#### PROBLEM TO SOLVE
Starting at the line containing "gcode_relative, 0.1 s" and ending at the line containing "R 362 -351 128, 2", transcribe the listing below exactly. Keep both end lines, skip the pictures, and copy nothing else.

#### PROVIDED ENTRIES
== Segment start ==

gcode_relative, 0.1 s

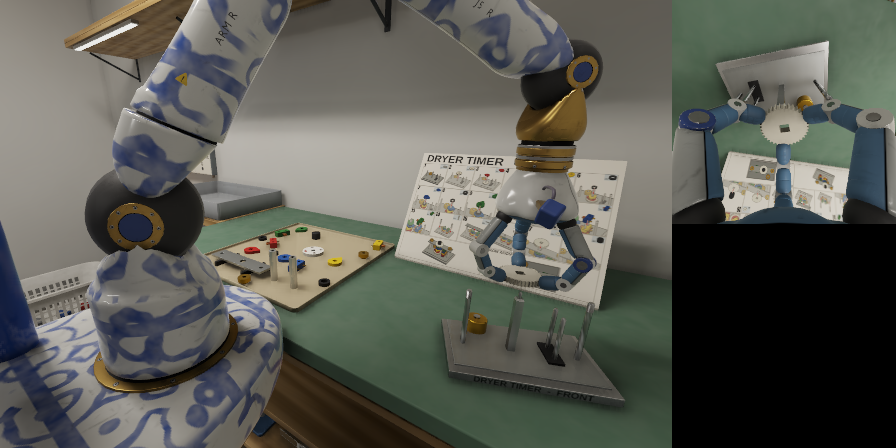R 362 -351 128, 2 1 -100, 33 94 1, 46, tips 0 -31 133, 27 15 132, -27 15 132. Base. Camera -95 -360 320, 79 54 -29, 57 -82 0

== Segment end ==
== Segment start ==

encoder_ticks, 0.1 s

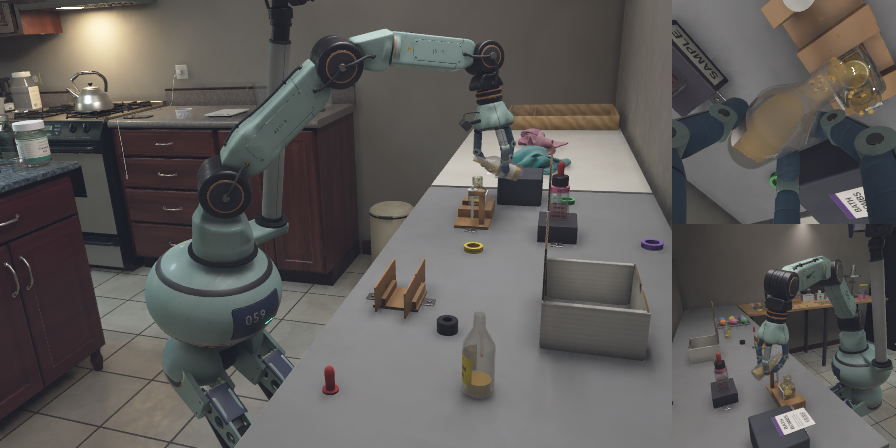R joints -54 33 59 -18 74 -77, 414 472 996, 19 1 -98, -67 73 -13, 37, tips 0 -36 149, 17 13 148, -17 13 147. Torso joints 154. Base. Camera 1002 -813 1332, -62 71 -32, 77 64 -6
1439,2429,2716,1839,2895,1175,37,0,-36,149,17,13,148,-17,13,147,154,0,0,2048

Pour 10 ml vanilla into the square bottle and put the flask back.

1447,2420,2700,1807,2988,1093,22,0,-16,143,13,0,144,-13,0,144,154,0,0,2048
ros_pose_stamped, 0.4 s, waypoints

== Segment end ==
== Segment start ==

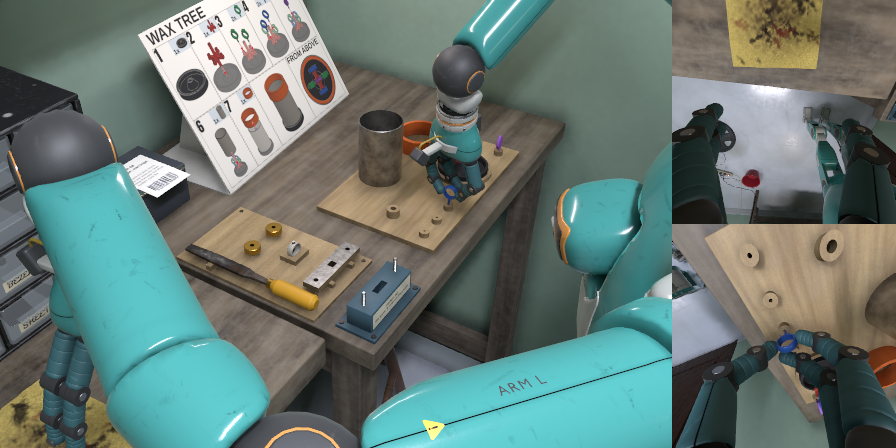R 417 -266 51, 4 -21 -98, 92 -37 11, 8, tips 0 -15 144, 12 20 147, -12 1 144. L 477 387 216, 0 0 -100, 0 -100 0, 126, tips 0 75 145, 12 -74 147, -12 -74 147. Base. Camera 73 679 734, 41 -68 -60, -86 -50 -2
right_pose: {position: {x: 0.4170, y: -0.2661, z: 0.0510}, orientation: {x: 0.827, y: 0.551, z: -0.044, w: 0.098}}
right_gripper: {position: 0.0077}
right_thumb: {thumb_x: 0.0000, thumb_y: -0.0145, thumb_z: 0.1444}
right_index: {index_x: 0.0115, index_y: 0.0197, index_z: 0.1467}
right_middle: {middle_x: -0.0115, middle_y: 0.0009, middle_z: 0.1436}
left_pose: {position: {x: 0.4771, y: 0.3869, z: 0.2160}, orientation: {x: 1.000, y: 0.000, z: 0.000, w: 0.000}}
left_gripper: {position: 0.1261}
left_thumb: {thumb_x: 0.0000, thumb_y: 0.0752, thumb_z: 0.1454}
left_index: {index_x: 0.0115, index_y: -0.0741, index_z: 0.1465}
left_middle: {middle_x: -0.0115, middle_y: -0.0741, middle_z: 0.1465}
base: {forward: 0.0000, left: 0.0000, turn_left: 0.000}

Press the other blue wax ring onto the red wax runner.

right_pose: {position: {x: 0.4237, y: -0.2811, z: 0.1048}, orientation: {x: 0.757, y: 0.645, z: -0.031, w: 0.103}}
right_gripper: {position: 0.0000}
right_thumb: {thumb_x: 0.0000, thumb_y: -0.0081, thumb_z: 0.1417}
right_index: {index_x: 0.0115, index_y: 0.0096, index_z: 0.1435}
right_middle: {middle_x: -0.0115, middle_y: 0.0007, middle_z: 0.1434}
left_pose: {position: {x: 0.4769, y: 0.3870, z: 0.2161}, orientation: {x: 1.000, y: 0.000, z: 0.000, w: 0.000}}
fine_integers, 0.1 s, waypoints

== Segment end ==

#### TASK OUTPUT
gcode_relative, 0.1 s

R 362 -351 128, 2 1 -100, 33 94 1, 46, tips 0 -31 133, 27 15 132, -27 15 132. Base. Camera -95 -360 320, 79 54 -29, 57 -82 0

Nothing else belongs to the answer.